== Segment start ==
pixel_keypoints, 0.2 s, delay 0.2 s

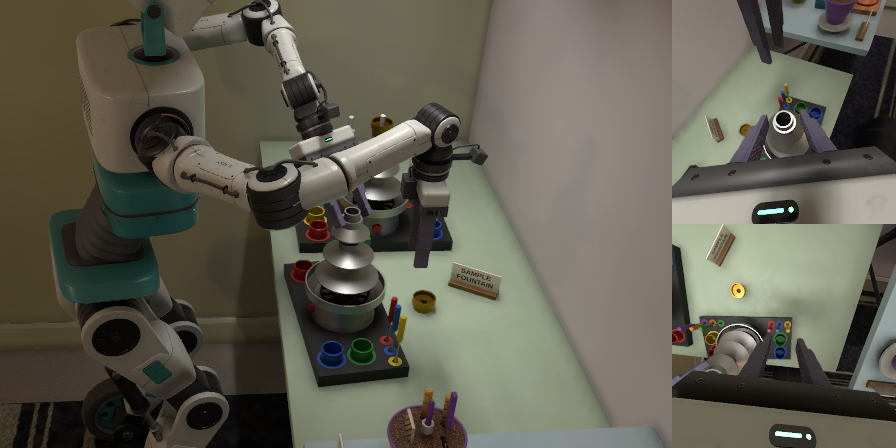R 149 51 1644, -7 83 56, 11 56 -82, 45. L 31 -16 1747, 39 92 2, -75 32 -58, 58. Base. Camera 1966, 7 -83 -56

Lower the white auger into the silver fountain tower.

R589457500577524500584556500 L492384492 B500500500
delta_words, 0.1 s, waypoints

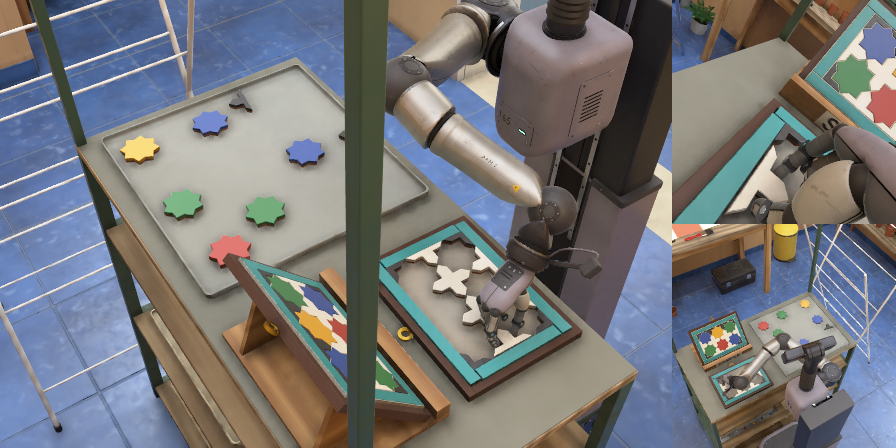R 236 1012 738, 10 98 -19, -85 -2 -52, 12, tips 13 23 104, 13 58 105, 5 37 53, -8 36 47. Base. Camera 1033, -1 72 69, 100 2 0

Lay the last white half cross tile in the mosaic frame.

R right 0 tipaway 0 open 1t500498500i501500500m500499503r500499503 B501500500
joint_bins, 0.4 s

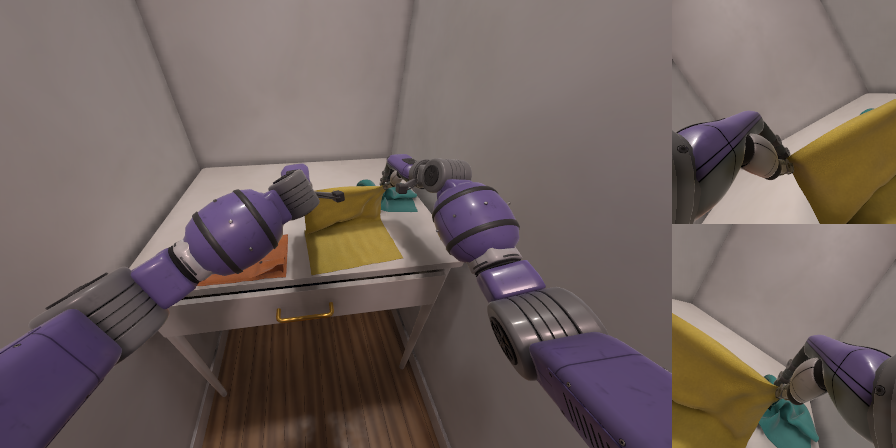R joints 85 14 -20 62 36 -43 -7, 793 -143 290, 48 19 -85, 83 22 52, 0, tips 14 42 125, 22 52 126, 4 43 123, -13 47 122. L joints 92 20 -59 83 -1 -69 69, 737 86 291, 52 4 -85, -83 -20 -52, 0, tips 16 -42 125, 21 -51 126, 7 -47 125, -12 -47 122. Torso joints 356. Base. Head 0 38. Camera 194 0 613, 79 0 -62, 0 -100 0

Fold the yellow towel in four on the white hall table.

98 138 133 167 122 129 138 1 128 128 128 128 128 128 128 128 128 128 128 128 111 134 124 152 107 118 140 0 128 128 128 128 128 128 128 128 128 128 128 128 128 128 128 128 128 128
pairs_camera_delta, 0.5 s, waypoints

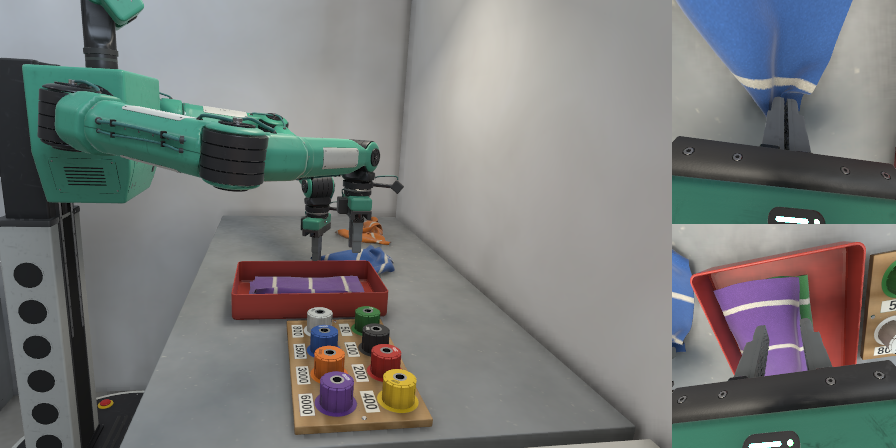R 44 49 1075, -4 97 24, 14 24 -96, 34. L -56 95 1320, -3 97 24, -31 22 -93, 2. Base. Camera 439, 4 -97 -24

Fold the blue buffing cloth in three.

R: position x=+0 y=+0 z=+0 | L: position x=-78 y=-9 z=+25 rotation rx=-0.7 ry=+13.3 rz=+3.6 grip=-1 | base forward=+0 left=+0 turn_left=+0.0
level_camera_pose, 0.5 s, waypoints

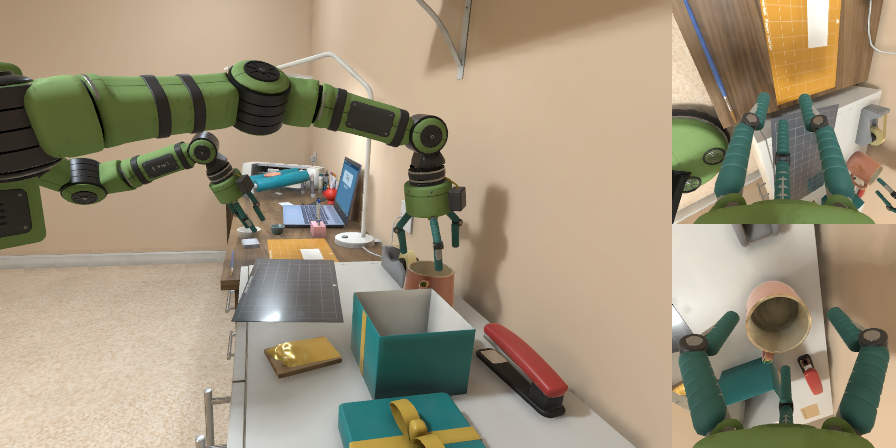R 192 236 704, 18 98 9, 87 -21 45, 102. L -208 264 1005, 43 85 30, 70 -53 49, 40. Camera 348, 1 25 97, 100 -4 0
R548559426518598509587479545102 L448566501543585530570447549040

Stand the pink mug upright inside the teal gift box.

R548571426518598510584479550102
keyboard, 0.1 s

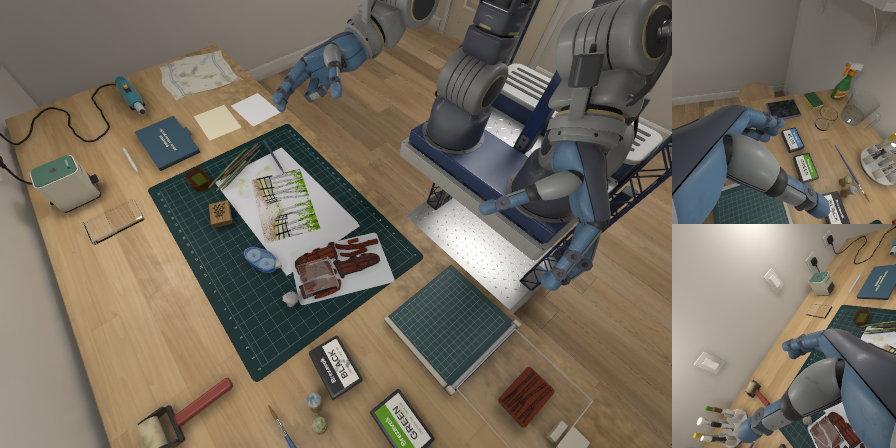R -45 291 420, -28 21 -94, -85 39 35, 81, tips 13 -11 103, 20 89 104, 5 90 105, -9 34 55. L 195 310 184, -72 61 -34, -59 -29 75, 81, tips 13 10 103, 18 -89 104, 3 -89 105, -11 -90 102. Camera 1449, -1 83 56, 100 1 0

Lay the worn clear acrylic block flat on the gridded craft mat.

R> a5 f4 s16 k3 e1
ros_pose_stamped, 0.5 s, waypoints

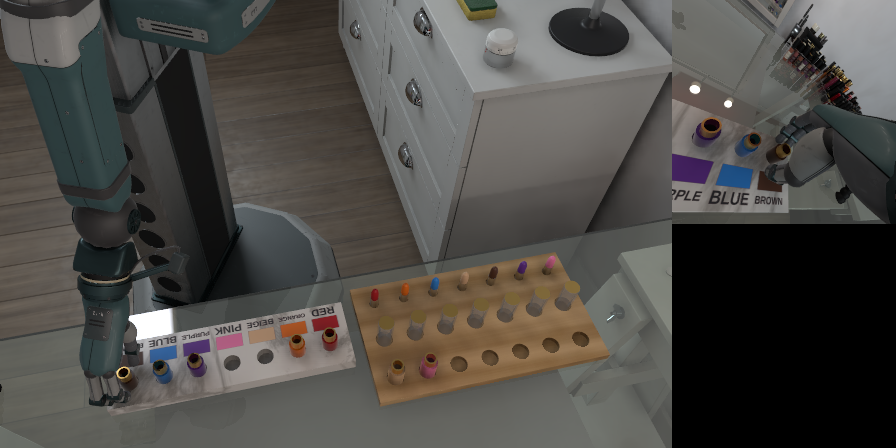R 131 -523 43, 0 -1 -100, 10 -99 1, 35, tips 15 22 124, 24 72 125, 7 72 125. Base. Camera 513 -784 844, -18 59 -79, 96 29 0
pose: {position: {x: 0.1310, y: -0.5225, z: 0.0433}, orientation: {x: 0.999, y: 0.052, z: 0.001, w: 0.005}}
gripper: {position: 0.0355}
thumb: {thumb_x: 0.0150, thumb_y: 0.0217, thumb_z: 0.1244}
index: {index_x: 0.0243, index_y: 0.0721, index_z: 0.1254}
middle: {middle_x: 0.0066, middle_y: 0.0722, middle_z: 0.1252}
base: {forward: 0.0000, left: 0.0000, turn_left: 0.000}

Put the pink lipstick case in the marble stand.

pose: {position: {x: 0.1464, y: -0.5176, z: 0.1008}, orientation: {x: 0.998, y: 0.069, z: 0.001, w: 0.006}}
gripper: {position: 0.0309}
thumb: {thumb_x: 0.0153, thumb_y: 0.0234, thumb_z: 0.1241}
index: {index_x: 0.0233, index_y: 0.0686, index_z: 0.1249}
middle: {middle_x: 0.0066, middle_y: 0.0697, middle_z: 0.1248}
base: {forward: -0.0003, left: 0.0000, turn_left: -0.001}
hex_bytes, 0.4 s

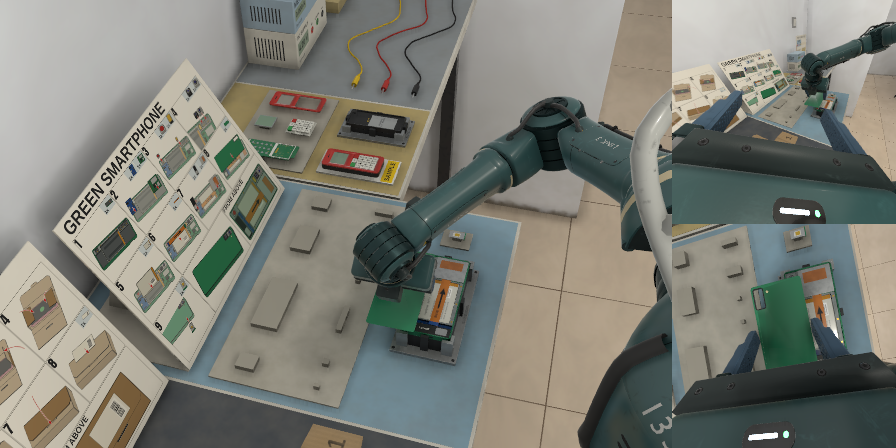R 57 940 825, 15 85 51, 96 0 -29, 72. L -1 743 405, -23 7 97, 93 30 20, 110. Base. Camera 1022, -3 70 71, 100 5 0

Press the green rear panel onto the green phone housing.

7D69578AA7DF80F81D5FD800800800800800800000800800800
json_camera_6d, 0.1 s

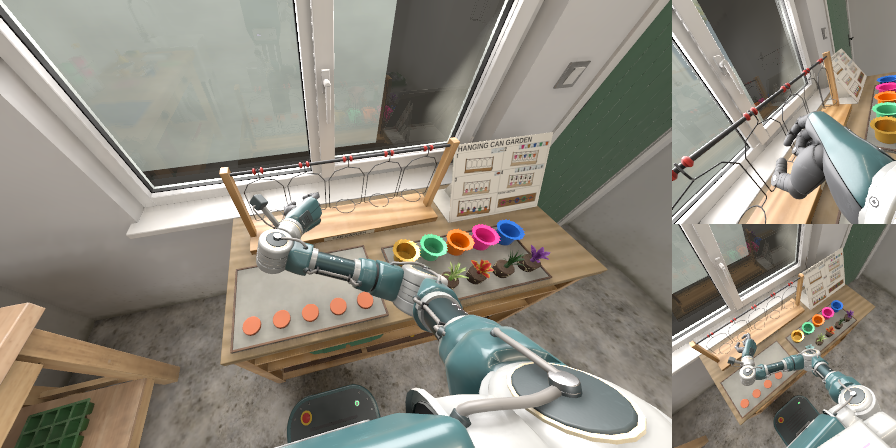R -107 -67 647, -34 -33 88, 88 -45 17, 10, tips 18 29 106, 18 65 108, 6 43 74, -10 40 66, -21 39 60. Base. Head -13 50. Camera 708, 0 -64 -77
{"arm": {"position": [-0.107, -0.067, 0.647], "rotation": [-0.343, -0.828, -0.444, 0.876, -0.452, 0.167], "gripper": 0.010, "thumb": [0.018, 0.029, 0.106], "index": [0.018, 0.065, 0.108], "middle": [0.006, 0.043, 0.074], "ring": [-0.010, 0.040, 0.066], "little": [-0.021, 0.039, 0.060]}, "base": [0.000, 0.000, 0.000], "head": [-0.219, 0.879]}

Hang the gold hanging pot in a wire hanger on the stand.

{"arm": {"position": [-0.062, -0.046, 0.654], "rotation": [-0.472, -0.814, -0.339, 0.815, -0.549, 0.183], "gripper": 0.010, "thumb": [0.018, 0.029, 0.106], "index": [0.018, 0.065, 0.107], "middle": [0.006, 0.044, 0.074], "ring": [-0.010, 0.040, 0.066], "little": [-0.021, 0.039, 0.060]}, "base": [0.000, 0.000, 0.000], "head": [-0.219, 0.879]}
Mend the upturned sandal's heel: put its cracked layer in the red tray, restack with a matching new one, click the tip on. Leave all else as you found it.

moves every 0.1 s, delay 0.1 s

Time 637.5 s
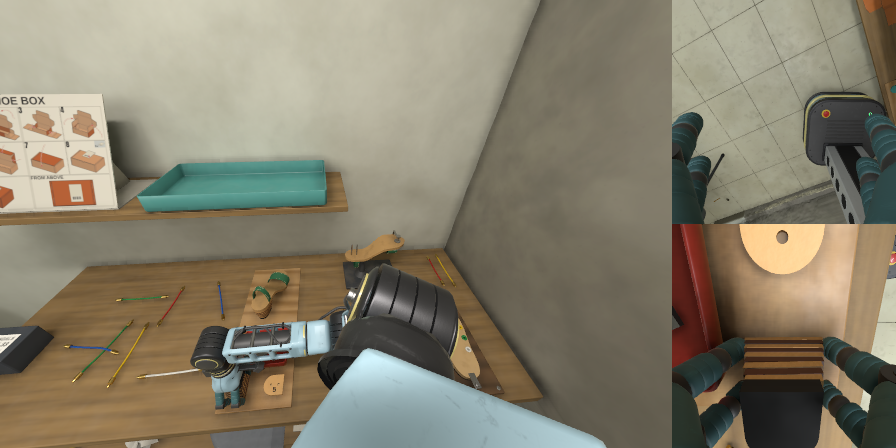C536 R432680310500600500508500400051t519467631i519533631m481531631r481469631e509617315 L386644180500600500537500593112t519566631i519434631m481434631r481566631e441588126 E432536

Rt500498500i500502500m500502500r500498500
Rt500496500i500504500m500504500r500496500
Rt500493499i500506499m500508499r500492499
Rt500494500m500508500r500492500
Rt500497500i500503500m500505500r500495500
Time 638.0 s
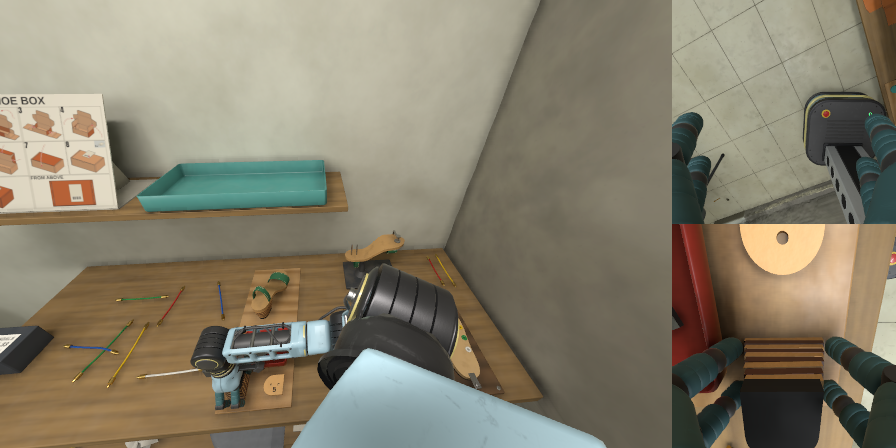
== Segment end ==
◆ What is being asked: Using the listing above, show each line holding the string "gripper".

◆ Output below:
gripper: {position: 0.0355}
gripper: {position: 0.0309}
{"arm": {"position": [-0.107, -0.067, 0.647], "rotation": [-0.343, -0.828, -0.444, 0.876, -0.452, 0.167], "gripper": 0.010, "thumb": [0.018, 0.029, 0.106], "index": [0.018, 0.065, 0.108], "middle": [0.006, 0.043, 0.074], "ring": [-0.010, 0.040, 0.066], "little": [-0.021, 0.039, 0.060]}, "base": [0.000, 0.000, 0.000], "head": [-0.219, 0.879]}
{"arm": {"position": [-0.062, -0.046, 0.654], "rotation": [-0.472, -0.814, -0.339, 0.815, -0.549, 0.183], "gripper": 0.010, "thumb": [0.018, 0.029, 0.106], "index": [0.018, 0.065, 0.107], "middle": [0.006, 0.044, 0.074], "ring": [-0.010, 0.040, 0.066], "little": [-0.021, 0.039, 0.060]}, "base": [0.000, 0.000, 0.000], "head": [-0.219, 0.879]}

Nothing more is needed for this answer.